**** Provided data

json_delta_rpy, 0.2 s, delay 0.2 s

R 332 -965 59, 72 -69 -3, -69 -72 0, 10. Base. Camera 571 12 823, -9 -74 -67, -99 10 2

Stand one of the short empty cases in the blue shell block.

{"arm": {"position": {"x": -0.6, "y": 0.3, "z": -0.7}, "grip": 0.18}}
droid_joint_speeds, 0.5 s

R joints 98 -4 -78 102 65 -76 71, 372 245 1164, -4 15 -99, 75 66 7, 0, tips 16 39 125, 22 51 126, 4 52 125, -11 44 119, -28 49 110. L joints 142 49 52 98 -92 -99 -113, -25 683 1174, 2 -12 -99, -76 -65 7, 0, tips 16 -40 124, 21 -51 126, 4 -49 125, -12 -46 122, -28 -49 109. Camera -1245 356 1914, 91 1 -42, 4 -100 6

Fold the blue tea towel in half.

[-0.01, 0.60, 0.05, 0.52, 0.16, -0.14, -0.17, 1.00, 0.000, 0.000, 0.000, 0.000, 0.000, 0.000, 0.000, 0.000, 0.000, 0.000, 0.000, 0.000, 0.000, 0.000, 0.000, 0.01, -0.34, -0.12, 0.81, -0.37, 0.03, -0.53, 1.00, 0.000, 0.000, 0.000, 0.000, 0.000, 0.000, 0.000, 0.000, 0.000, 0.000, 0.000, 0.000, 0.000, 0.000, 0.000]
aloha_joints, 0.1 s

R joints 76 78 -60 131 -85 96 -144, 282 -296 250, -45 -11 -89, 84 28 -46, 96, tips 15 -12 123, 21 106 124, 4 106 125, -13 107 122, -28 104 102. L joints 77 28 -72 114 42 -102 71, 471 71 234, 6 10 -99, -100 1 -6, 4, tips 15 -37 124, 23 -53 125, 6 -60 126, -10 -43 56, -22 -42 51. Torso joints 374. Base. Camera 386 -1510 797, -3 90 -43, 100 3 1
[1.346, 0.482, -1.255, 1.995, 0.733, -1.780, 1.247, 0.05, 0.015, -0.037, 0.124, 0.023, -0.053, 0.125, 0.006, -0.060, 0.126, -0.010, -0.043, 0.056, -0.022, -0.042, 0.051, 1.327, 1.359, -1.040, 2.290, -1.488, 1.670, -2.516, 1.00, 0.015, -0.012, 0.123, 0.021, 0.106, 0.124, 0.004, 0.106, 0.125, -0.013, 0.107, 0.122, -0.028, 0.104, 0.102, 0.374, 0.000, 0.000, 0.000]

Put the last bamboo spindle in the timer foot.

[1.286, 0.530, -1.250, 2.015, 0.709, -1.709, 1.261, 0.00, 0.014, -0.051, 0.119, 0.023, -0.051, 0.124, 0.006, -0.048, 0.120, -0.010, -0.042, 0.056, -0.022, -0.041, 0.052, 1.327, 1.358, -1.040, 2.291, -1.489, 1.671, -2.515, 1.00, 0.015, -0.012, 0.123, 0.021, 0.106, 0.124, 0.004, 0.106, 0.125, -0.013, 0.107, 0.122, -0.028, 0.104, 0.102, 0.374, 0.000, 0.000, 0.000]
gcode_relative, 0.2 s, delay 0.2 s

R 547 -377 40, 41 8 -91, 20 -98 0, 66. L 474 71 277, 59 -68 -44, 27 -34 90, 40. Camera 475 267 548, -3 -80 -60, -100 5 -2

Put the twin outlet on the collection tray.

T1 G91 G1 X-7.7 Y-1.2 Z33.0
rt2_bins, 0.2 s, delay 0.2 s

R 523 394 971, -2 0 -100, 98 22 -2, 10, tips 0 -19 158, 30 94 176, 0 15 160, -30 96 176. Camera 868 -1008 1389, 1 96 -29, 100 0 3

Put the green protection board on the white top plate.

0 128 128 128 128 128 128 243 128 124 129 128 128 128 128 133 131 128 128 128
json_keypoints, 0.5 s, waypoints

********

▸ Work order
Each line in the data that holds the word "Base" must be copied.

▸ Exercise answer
R 332 -965 59, 72 -69 -3, -69 -72 0, 10. Base. Camera 571 12 823, -9 -74 -67, -99 10 2
R joints 76 78 -60 131 -85 96 -144, 282 -296 250, -45 -11 -89, 84 28 -46, 96, tips 15 -12 123, 21 106 124, 4 106 125, -13 107 122, -28 104 102. L joints 77 28 -72 114 42 -102 71, 471 71 234, 6 10 -99, -100 1 -6, 4, tips 15 -37 124, 23 -53 125, 6 -60 126, -10 -43 56, -22 -42 51. Torso joints 374. Base. Camera 386 -1510 797, -3 90 -43, 100 3 1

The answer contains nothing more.